Improve extraction EMIT-time type discipline for DXA vertical types (so future runs don't need post-hoc curation)

task-extraction-emit-time-vertical-type-discipline

task confidence inferred status backlog 2026-06-19 owner extraction-engineer

source log-auditor — surfaced closing two sibling RBA type-discipline curation tasks (task-rba-engagement-retype-client-workflows + task-extraction-system-type-discipline-rba); the extraction-engineer flagged the shared root cause (weak emit-time vertical-type assignment), and both closed tasks' notes record the durable emit-time fix as a lesson never yet filed as forward work

Improve extraction EMIT-time type discipline for DXA vertical types

Surfaced by the log-auditor while closing two sibling RBA type-discipline curation tasks, and flagged by the Knowledge-Extraction & GraphRAG Engineer as their shared root cause: the extraction EMIT path assigns vertical/concept types weakly, so the same class of mis-typing recurred twice on one tenant and was each time fixed by hand after the fact.

The one root cause behind two closed tasks

Closed task	Mis-emit	Fixed by (stopgap)
Re-type 6 client-specific RBA `workflow` atoms as DXA `engagement`s (single-client SOW instances, not standing orchestrations)	single-client SOW instance emitted as generic `workflow` instead of DXA `engagement`	6 atoms re-typed (2 new engagement nodes, 4 merged), tenant commit `975cc83`
Fix extraction type-discipline — `system` used as a catch-all + non-slug ids (RBA run)	deliverables / process phases emitted as `system` (the catch-all) instead of `artifact` / `process`	23 atoms re-typed, ids slugified, tenant commit `8229530`

Both were closed by deterministic data surgery on the RBA tenant — a one-time, post-hoc re-type. Both closing notes recorded the durable fix as a lesson rather than filed work: the surgery is the stopgap; the emit path is where the type call should be made. This task makes that durable fix real, so future extractions are type-disciplined at emit and need no curation pass.

What "emit-time type discipline" means

A heuristic on the extraction EMIT path (Extraction runtime architecture — the moat) that strengthens a concept's type from grounded signals in the source, conservatively:

client-name + single-client-SOW signal → DXA engagement (a named one-off delivery for a specific client) rather than workflow (the org's standing path-through-nodes).
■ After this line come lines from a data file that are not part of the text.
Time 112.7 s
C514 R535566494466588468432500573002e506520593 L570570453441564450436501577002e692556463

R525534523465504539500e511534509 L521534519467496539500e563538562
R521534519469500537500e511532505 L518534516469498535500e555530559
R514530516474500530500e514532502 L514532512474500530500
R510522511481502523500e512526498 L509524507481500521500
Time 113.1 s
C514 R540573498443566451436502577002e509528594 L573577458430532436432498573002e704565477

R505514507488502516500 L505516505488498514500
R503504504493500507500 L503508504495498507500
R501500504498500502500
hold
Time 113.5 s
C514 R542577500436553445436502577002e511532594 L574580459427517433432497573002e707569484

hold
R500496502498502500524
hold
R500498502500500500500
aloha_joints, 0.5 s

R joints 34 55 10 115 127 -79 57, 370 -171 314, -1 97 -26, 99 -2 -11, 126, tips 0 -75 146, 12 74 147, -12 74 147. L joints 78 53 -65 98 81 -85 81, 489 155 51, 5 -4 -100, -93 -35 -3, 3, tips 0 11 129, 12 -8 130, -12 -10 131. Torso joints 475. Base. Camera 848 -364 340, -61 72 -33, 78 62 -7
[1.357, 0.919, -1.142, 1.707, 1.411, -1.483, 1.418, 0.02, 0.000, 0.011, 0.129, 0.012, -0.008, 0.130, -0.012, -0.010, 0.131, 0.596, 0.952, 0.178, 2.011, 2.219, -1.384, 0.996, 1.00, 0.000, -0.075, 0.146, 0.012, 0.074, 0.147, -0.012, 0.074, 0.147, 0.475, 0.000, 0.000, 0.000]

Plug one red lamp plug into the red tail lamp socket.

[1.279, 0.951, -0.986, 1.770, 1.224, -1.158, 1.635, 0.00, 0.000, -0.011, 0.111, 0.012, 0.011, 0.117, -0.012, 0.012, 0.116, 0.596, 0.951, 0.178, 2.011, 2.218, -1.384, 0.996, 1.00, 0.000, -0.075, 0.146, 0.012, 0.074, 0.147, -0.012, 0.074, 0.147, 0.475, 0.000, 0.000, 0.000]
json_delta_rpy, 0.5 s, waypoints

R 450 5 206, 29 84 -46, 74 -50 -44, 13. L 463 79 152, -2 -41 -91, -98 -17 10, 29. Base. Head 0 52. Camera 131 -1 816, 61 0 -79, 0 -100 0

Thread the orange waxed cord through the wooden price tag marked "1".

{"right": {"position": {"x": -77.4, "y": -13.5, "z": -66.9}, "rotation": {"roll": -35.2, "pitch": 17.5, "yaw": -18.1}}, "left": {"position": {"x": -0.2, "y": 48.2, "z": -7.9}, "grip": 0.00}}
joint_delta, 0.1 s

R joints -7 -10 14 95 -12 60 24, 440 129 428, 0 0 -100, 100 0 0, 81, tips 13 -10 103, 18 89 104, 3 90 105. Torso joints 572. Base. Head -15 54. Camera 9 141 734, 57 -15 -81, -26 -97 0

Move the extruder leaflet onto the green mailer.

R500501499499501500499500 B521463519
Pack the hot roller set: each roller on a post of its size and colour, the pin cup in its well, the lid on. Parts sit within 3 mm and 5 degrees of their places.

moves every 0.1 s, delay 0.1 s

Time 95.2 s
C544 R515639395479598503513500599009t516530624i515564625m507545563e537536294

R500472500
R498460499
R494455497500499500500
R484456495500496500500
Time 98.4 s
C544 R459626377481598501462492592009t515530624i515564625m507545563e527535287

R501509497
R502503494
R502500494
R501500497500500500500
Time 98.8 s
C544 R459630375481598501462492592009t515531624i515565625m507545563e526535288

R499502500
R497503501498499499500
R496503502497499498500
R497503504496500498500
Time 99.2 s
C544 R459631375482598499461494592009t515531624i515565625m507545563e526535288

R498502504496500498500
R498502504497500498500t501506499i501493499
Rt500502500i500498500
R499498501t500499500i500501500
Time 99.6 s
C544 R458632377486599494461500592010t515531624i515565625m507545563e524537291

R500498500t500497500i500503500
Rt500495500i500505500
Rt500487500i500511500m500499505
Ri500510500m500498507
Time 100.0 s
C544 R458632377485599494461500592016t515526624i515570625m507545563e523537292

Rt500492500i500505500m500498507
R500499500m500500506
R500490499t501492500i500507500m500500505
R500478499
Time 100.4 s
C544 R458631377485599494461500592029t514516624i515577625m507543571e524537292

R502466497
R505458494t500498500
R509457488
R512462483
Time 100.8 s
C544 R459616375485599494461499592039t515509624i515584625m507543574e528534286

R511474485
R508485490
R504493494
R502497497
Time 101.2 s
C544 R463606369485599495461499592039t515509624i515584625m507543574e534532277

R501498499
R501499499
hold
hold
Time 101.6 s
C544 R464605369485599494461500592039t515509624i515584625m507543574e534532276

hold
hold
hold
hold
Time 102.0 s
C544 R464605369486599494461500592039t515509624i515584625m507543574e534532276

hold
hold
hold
The Dossier — The Knowledge Model (v0) is explicit on workflow vs engagement (Digital Experience Agency vertical as the first reference implementation).
deliverable / output signal → artifact; phase / activity signal → process. system stays reserved to a tool/software/platform the org uses (the knowledge-model definition) — never a catch-all.
No grounding → conservative fallback. Faithfulness over coverage (Concept identity = type + (canonical-title OR prefix-stripped id), exact-match closure — dedup owned by the @dossier/okf keystone, in-pass + opt-in reconcile + loop default, knowledge-model principle 8): a defensible generic type beats a fabricated strong one.

Why a task (forward-looking), not a fix-in-place or a new ADR

This is forward-looking loop improvement, not tenant-data cleanup — the RBA tenant is already type-disciplined, conformance-clean, and graph-clean after the two surgery passes (parse 100%, validateGraph 0/0). Building a heuristic on the emit path and validating it against the Live extraction eval harness — what we measure is what extraction optimizes for judge is an extraction-layer code change owned by the Knowledge-Extraction & GraphRAG Engineer, with the Principal Knowledge-Format Architect confirming the type calls — not a one-token hygiene correction, and not a new direction (it executes the lesson already recorded in Task Board — Audit Log / Dossier — Decision & Audit Log under DEC-0056's and DEC-0057's frames, so no new ADR). Board globbed before filing — the two sibling RBA tasks are the post-hoc curation (both done); no open task covered the emit-time durable fix (grep of "emit-time" / "type-discipline" / "heuristic" returned only those closed RBA surgery tasks). confidence: inferred (agent-filed).